Health care prices in the Milwaukee metro area were the fourth-highest in the nation in 2016, according to a new report from the Health Care Cost Institute.
The study found health care prices in the Milwaukee-Waukesha-West Allis area were 17 percent above the national average, based on health claims from four large national insurers. Prices in Green Bay were 14 percent above the national average, the fifth highest in the nation.
The top metro areas with health care prices that were higher than the national average included:
- Anchorage, Alaska, where prices were 65 percent above the national average
- San Jose, California (65 percent)
- San Francisco (49 percent)
- Milwaukee (17 percent)
- Green Bay (14 percent)
The study defined prices as the total payment from both the insurer and the patient to a health care provider.
A recent BizTimes Milwaukee cover story examined factors contributing to high health care costs in Wisconsin, including market consolidation, which has created an environment that skews in favor of providers versus insurers. Area health care providers, however, push back on the idea that consolidation is a driver of cost; instead, they say it can create more efficiencies and allow for better care coordination.
The new HCCI report offers a complicated picture of health care prices in Milwaukee and Green Bay.

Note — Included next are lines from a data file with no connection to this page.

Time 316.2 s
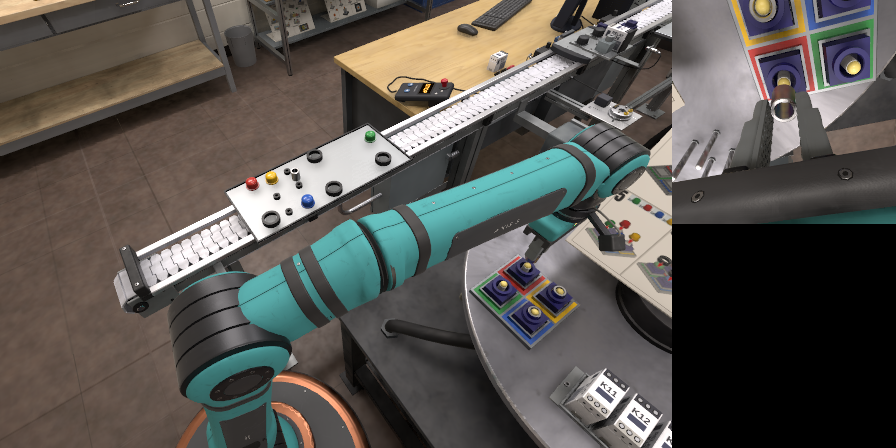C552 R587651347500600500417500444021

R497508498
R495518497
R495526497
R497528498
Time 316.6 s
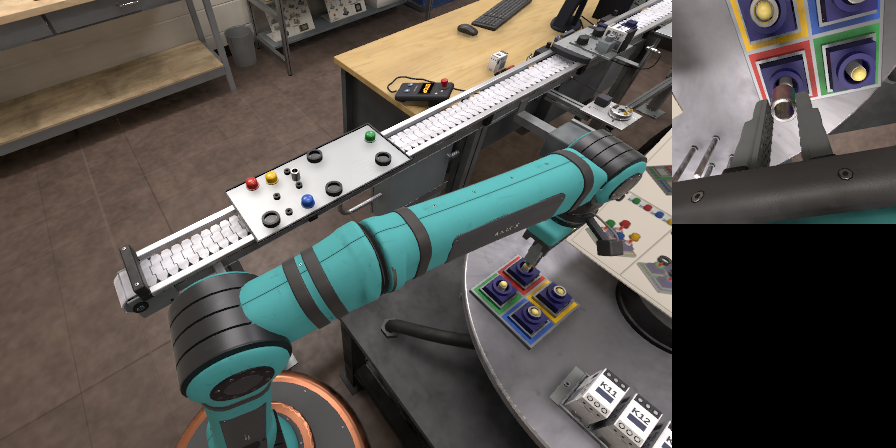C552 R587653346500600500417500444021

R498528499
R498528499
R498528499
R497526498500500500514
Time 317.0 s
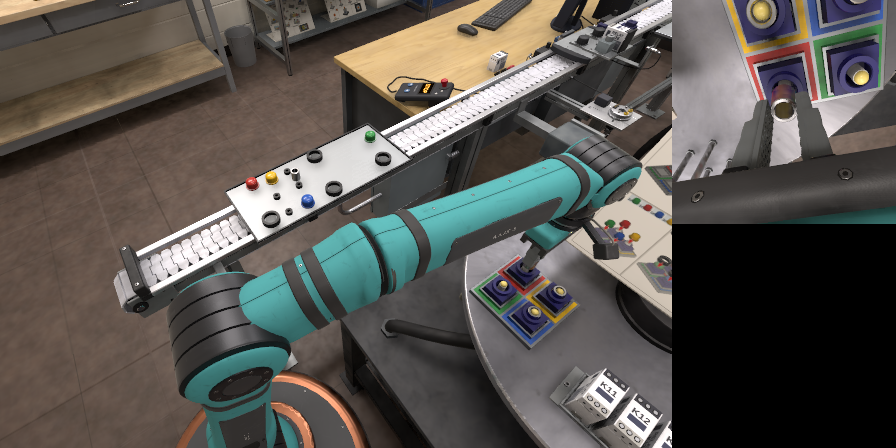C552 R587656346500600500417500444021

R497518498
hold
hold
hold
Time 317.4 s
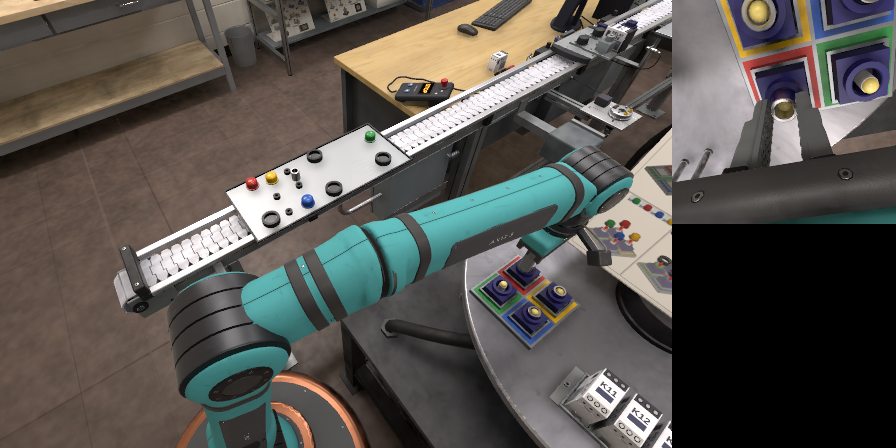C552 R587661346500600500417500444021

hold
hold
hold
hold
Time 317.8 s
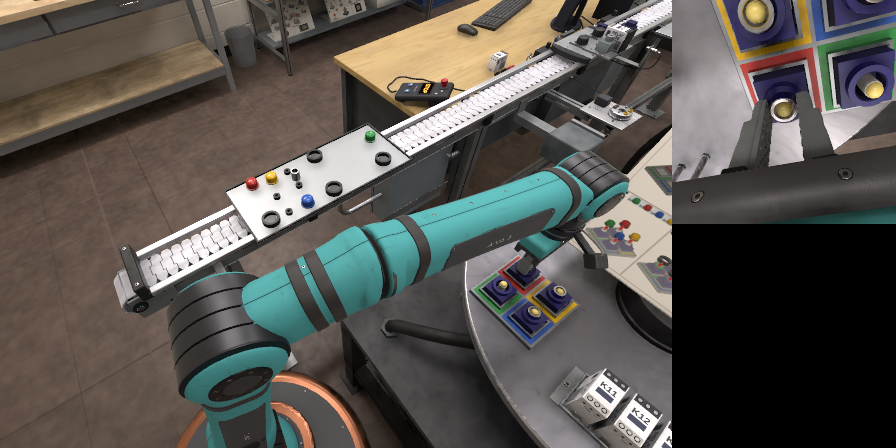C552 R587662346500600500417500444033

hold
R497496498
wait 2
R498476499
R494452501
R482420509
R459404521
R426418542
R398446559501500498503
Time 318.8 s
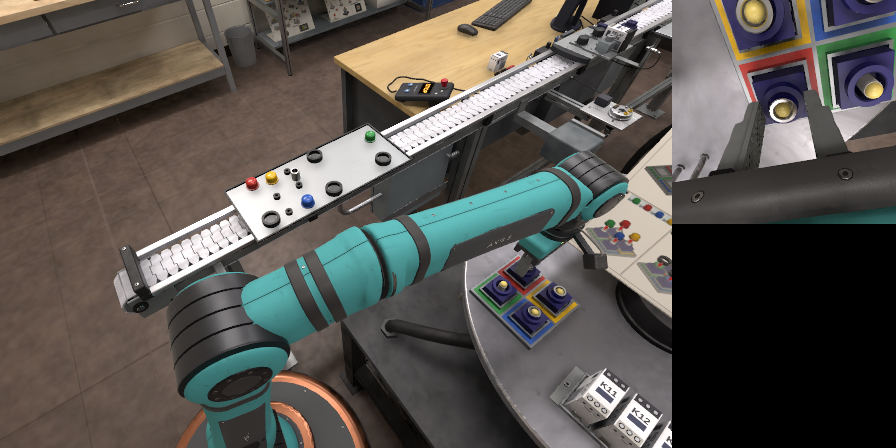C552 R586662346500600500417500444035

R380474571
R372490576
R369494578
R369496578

In Milwaukee, outpatient prices (those associated with services that do not require an overnight stay or hospitalization) were 4 percent lower than the national average, and inpatient prices matched the national average. Yet, prices for professional services, such as preventative visits and administered drugs, were 38 percent higher than the national average.
Similarly in Green Bay, inpatient and outpatient prices were 16 percent and 7 percent below the national average, respectively, but professional prices were 43 percent higher than the national average.

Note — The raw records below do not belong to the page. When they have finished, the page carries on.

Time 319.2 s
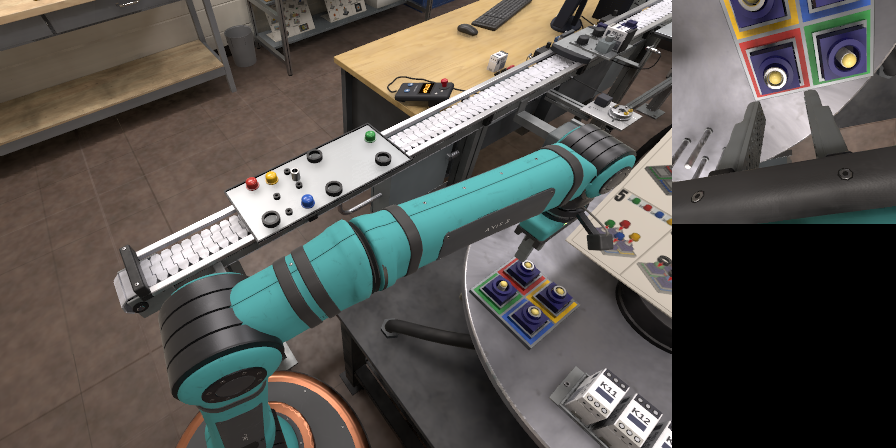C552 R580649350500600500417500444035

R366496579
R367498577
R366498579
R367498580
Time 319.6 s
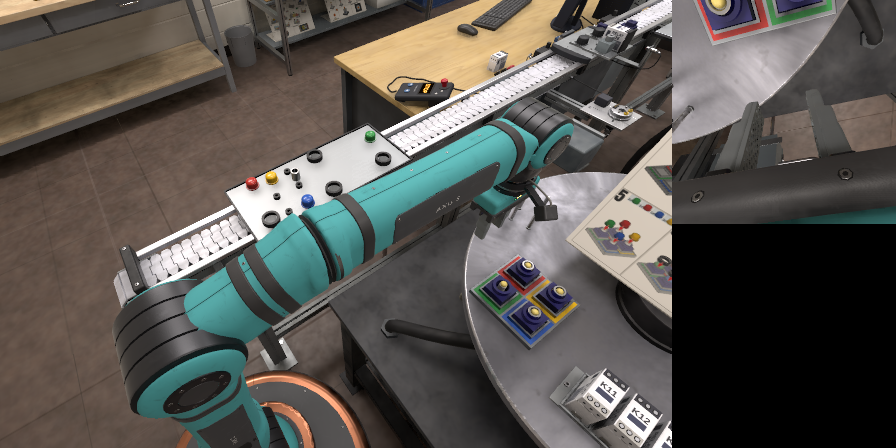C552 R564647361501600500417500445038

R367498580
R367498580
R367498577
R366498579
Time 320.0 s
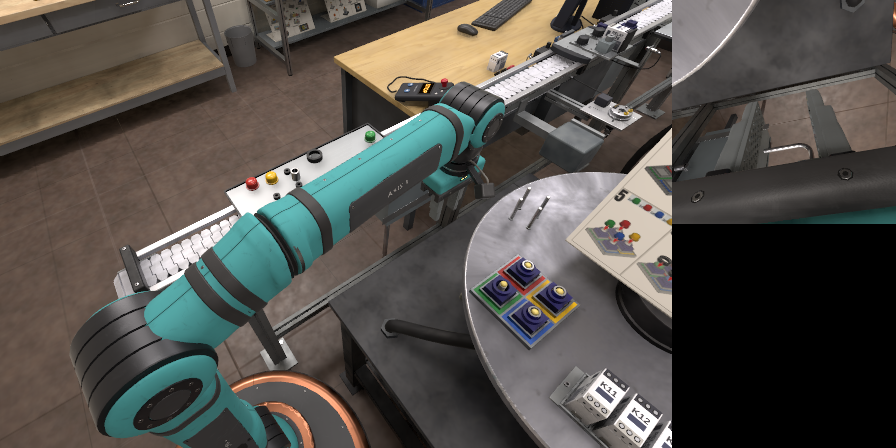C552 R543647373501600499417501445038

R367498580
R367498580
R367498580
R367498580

Appleton’s prices were 3 percent below the national average, with its inpatient and outpatient prices 34 percent and 32 percent lower than the national average, respectively.
The HCCI report said, regardless of their relation to the national average, health care prices were dramatically more expensive in 2016 than in they were in 2012 nearly everywhere in the country.
Milwaukee saw a 12 percent price level growth rate since 2012, according to the report. Green Bay’s price levels grew by 16 percent in that same time frame.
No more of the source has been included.